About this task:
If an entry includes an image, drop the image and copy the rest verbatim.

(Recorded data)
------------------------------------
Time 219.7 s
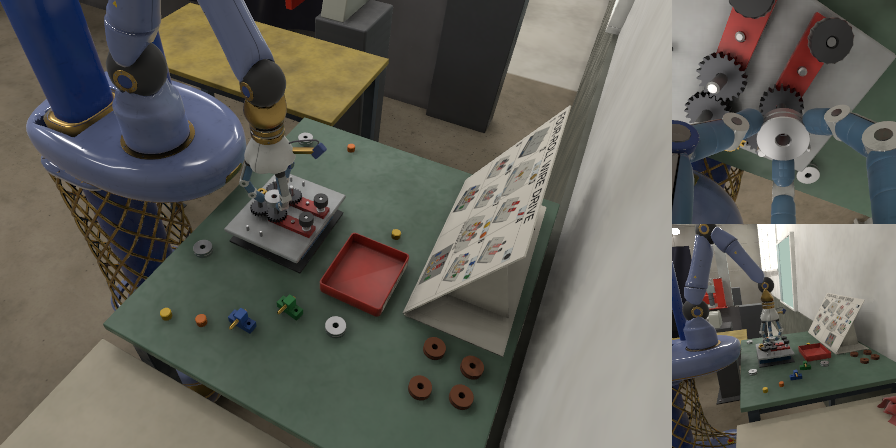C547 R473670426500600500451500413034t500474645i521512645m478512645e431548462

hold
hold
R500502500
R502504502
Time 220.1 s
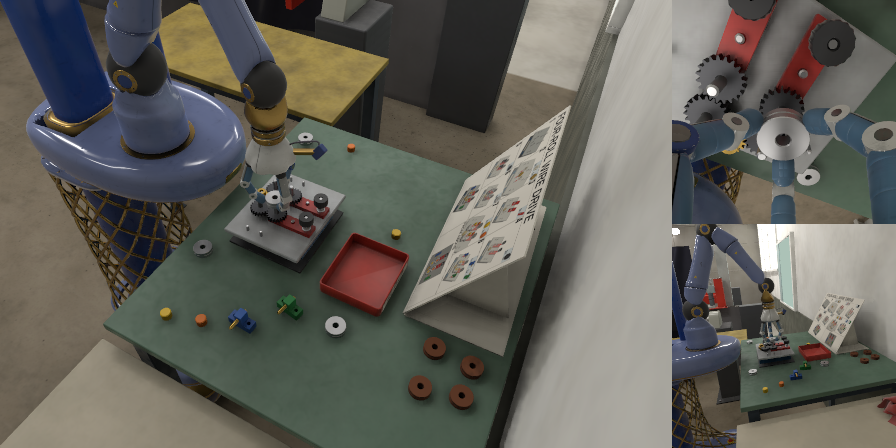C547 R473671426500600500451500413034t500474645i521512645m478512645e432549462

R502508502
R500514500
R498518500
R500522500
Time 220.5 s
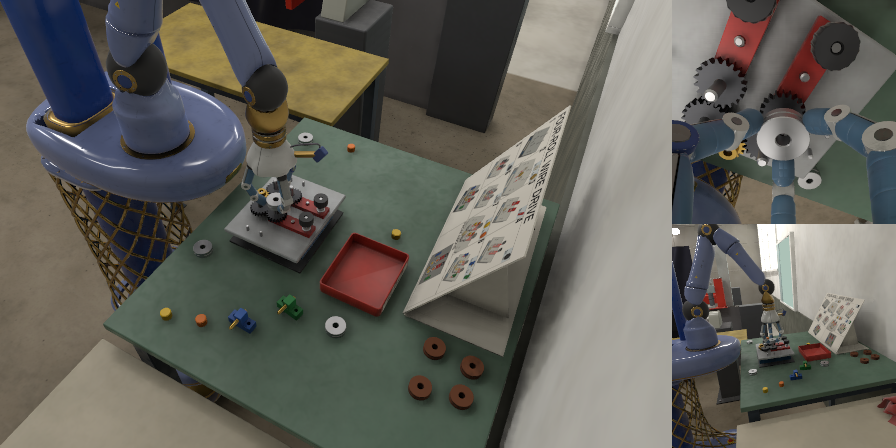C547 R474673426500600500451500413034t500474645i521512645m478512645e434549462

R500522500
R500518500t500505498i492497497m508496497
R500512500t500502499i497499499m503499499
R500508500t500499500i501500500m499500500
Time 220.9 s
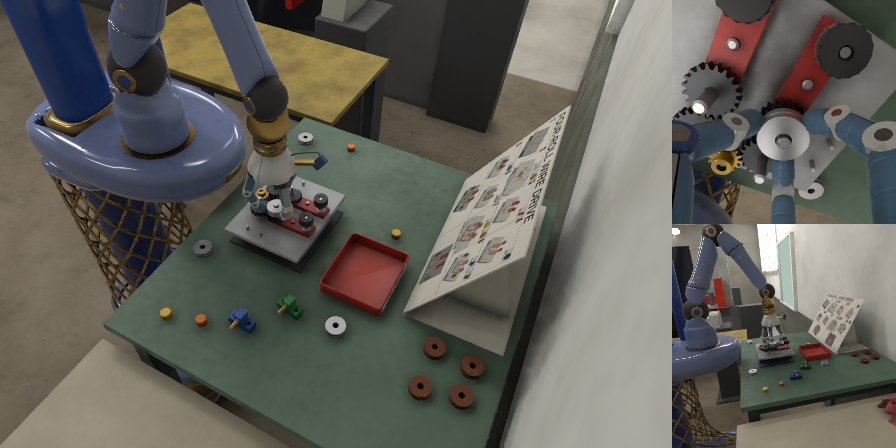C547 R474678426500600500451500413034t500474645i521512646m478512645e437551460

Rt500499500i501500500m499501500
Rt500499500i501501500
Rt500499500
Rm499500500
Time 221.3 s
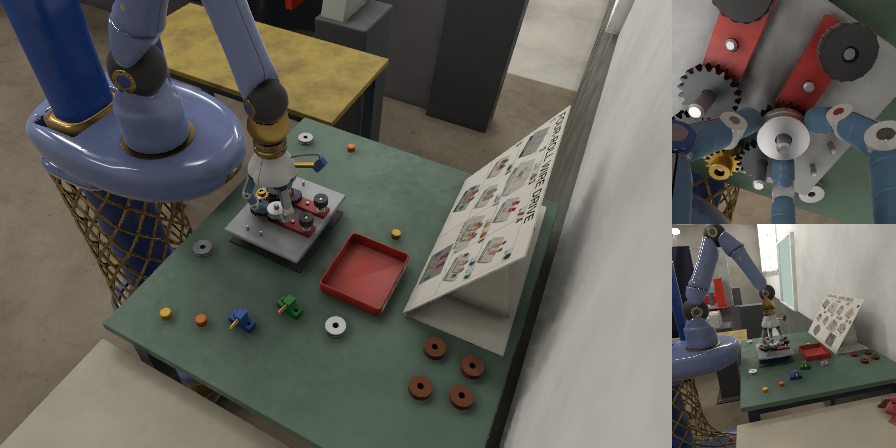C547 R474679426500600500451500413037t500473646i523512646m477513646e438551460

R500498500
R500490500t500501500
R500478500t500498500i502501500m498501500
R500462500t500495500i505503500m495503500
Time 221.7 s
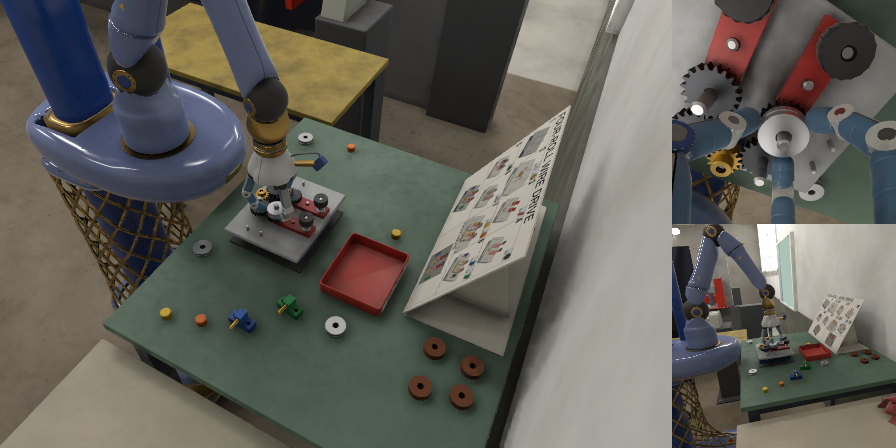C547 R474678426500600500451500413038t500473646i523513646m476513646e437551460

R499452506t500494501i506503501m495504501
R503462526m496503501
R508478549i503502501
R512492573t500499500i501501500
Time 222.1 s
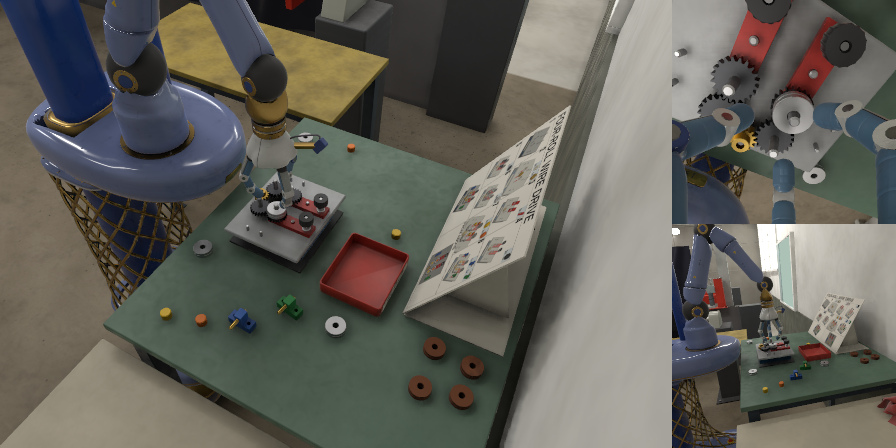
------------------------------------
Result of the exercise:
Time 219.7 s
C547 R473670426500600500451500413034t500474645i521512645m478512645e431548462

hold
hold
R500502500
R502504502
Time 220.1 s
C547 R473671426500600500451500413034t500474645i521512645m478512645e432549462

R502508502
R500514500
R498518500
R500522500
Time 220.5 s
C547 R474673426500600500451500413034t500474645i521512645m478512645e434549462

R500522500
R500518500t500505498i492497497m508496497
R500512500t500502499i497499499m503499499
R500508500t500499500i501500500m499500500
Time 220.9 s
C547 R474678426500600500451500413034t500474645i521512646m478512645e437551460

Rt500499500i501500500m499501500
Rt500499500i501501500
Rt500499500
Rm499500500
Time 221.3 s
C547 R474679426500600500451500413037t500473646i523512646m477513646e438551460

R500498500
R500490500t500501500
R500478500t500498500i502501500m498501500
R500462500t500495500i505503500m495503500
Time 221.7 s
C547 R474678426500600500451500413038t500473646i523513646m476513646e437551460

R499452506t500494501i506503501m495504501
R503462526m496503501
R508478549i503502501
R512492573t500499500i501501500
Time 222.1 s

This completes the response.